И, как бы извиняясь пред кем-то:
– Ничего не поделаешь, время изменилось, людей нет, теперь все такие: беда мне!
Я защищаюсь: для чего писать бумагу, когда можно по телефону в один момент.
– Кто же вам что-нибудь даст по телефону, какие у него будут оправдательные документы?
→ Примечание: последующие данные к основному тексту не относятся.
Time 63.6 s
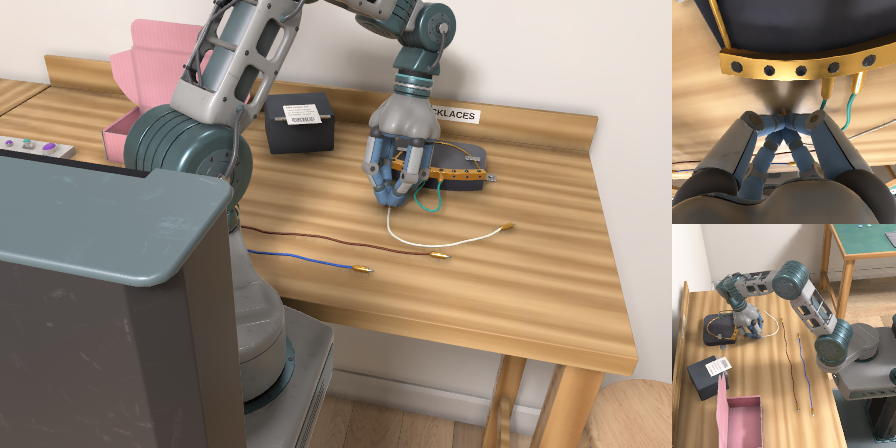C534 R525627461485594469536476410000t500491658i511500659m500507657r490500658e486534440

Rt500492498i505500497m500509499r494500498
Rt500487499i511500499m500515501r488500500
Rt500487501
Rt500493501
– Ваше превосходительство, – говорю, – я был на фронте, там по телефону целые корпуса передвигают.
– То на фронте…
Хотел, было, я сказать, что скорость не мешает и в тылу, и в особенности в нашем деле продовольствия, но не посмел, побоялся, возьмет сразу и прогонит. Только так задумался вообще о бумаге: мне представилось, что бумага – это символ мира на земле, чем дальше от войны, тем больше бумаг. Груды бумаг входящих лежали на моем столе, целые шкафы стояли бумаг использованных. Я покопался, нашел как раз такую же, как моя, и написал по ней свою, потом написал таким же способом вторую, третью – и вдруг почувствовал радость: как будто одна восьмимиллионная часть всего этого мира соединилась со всеми остальными миллионами в одном великом бумажном деле, и почувствовал легкость необыкновенную. Но это продолжалось не долго, бумаги написанные нужно было нести для подписи, и вот тут началось:
«Признавая чрезвычайно важное значение постного масла для обороны государства…», – читал его превосходительство и ворчал, черкая синим карандашом: – Признавая! Вас никто не просит признавать, это уже давно всеми признано, – писал: «Учитывая чрезвычайно важное значение постного масла…»
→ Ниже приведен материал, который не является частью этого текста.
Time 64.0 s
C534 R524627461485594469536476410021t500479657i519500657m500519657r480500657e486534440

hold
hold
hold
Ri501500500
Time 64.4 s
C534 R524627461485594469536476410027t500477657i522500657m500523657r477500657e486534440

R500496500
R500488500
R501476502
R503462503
Начеркав так по всем моим бумагам, он заставил меня вновь переписать. Я переписывал, отдавал переписывать барышне-машинистке, та в свою очередь, делала ошибки, я заставлял ее переписывать, и до самого конца занятий я не добился подписи его превосходительства, и он, схватив карандаш, быстро-быстро стал сам писать эти бумаги по-своему.
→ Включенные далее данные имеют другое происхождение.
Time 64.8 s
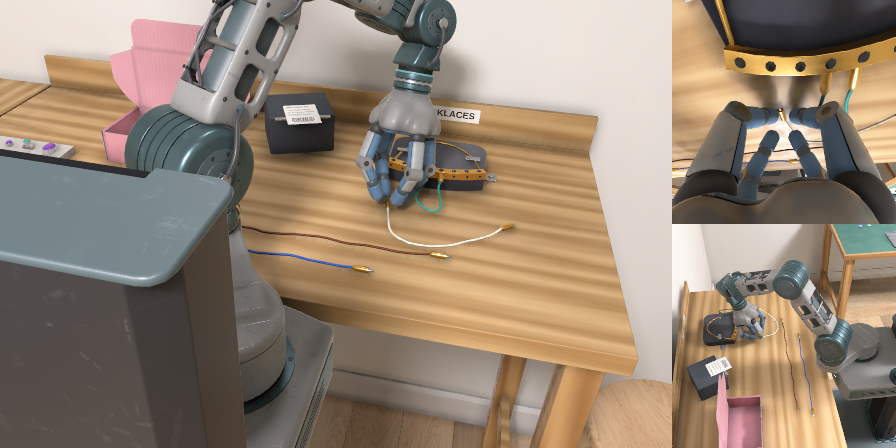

Дня два-три я был в полном отчаянии, и у меня ничего не выходило, на третий день я решил делать, как выйдет, и если выгонят меня, то пусть выгонят. И, представьте себе, вышло очень хорошо, начальник меня похвалил. Вскоре я понял причину моих неудач: я относился к делу слишком серьезно для моего все-таки значительного положения. Вам это, батюшка, совсем непонятно, а оно так: самое серьезное существо в нашем бюро, конечно, барышня-машинистка, она весь день стучит, и вся как-то замочалилась от работы, и она будет стучать вечно, движения по службе ей не будет никогда. Регистратор – следующая ступень – тоже много работает, но он все-таки иногда попробует пошутить, и очень медленно, но все-таки движется. Помощник делопроизводителя еще больше шутит и, конечно, быстрее регистратора движется по службе, и так далее, до моего начальника: тот шутит много, у него даже есть нотка иронии ко всему нашему восьмимиллионному аппарату, но все-таки он слишком серьезен, трудолюбив и прям, чтобы иметь надежду когда-нибудь сделаться министром. Так, оказывается, что некоторая доля легкомыслия в государственных людях есть качество необходимое и полезное. Батюшка, вы меня извините, но это понятно: сама жизнь очень легкомысленна, у нее нет ни малейшего постоянства, а министр очень близок к жизни: жизнь меняется, и министры меняются, сегодня один, завтра другой.